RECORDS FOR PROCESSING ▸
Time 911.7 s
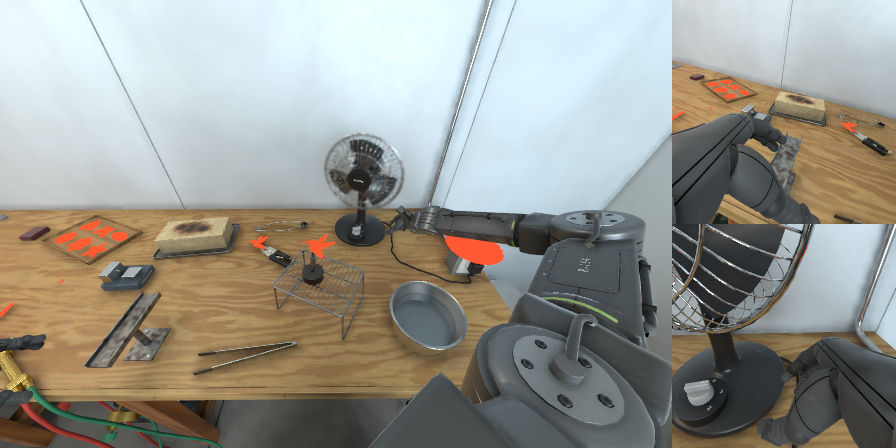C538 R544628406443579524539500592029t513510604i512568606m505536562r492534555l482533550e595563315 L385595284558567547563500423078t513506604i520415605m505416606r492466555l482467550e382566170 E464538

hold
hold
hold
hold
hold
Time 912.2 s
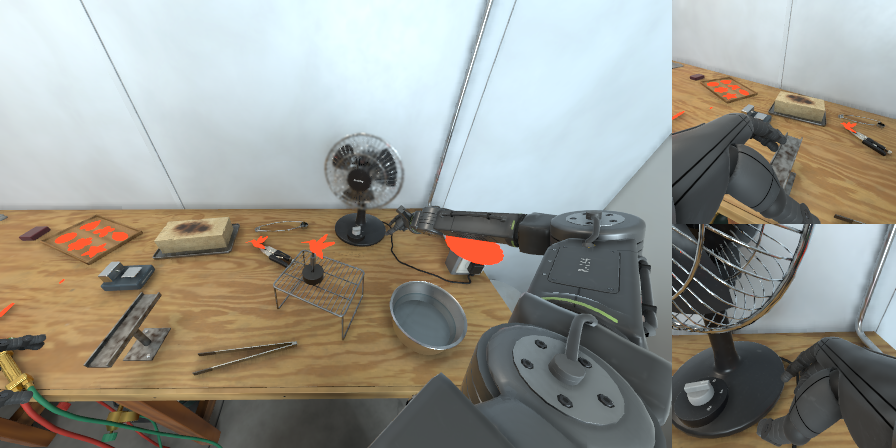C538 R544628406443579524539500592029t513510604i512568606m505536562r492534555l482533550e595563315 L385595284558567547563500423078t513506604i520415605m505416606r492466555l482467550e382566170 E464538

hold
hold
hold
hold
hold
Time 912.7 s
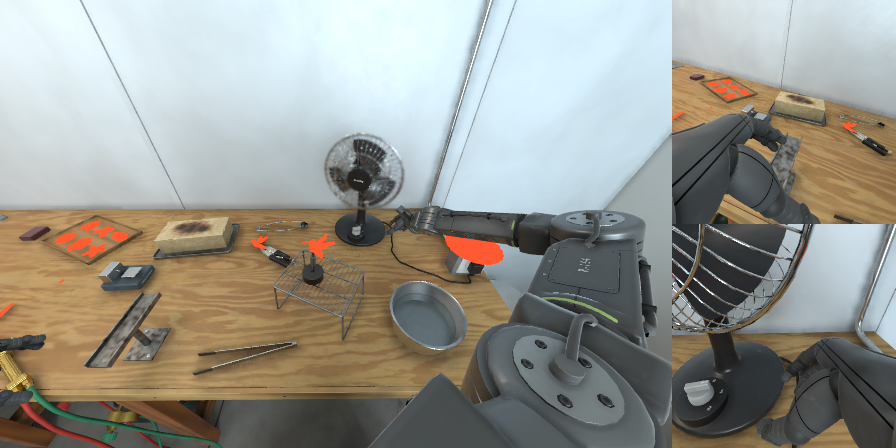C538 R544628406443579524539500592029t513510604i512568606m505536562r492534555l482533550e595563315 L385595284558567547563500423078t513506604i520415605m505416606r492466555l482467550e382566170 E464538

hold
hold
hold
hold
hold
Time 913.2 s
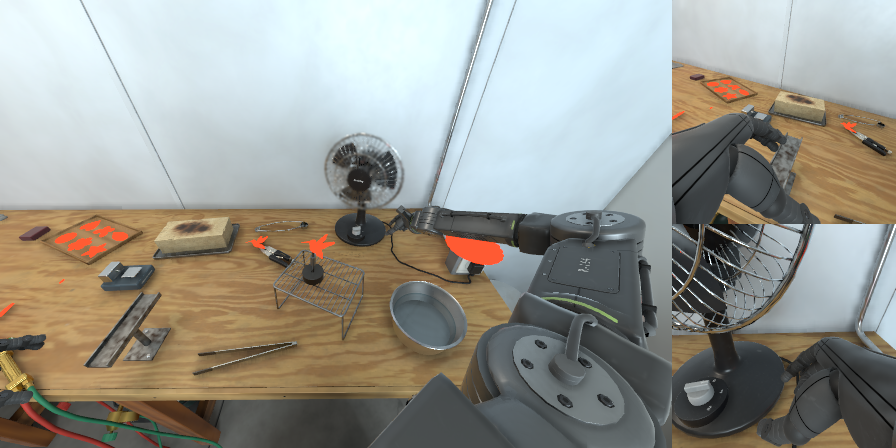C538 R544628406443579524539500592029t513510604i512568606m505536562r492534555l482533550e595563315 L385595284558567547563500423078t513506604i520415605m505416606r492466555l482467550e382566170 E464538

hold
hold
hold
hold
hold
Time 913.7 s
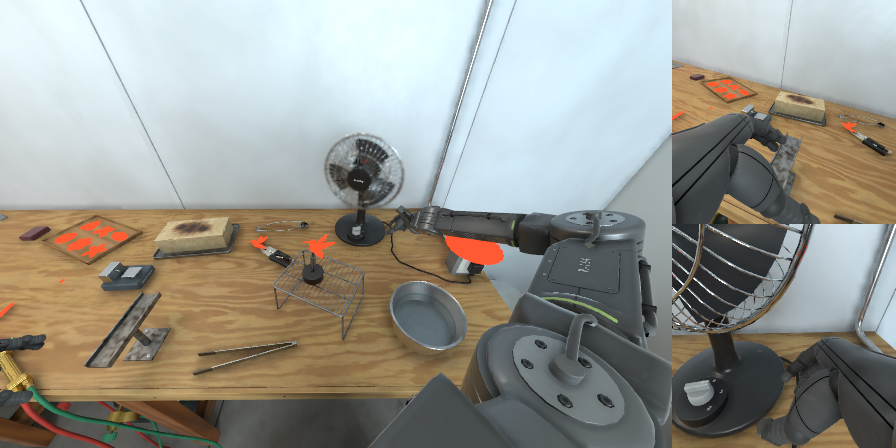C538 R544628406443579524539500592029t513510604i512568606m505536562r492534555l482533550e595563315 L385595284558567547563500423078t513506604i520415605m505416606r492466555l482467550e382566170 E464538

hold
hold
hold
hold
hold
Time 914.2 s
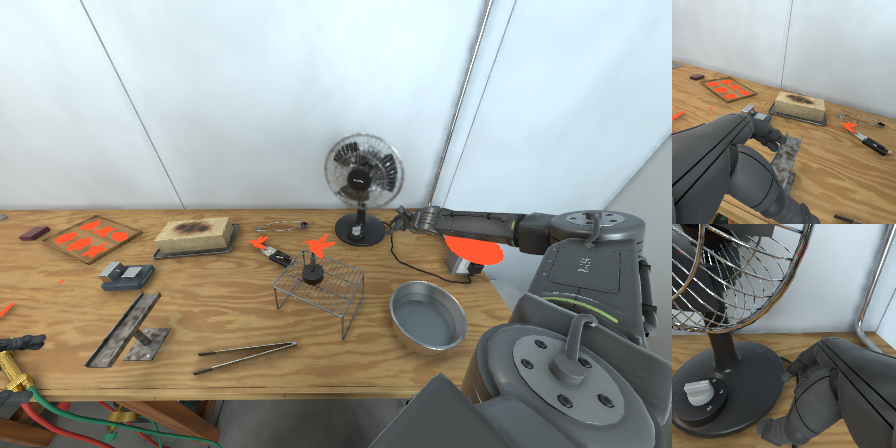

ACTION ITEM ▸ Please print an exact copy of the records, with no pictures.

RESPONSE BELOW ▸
Time 911.7 s
C538 R544628406443579524539500592029t513510604i512568606m505536562r492534555l482533550e595563315 L385595284558567547563500423078t513506604i520415605m505416606r492466555l482467550e382566170 E464538

hold
hold
hold
hold
hold
Time 912.2 s
C538 R544628406443579524539500592029t513510604i512568606m505536562r492534555l482533550e595563315 L385595284558567547563500423078t513506604i520415605m505416606r492466555l482467550e382566170 E464538

hold
hold
hold
hold
hold
Time 912.7 s
C538 R544628406443579524539500592029t513510604i512568606m505536562r492534555l482533550e595563315 L385595284558567547563500423078t513506604i520415605m505416606r492466555l482467550e382566170 E464538

hold
hold
hold
hold
hold
Time 913.2 s
C538 R544628406443579524539500592029t513510604i512568606m505536562r492534555l482533550e595563315 L385595284558567547563500423078t513506604i520415605m505416606r492466555l482467550e382566170 E464538

hold
hold
hold
hold
hold
Time 913.7 s
C538 R544628406443579524539500592029t513510604i512568606m505536562r492534555l482533550e595563315 L385595284558567547563500423078t513506604i520415605m505416606r492466555l482467550e382566170 E464538

hold
hold
hold
hold
hold
Time 914.2 s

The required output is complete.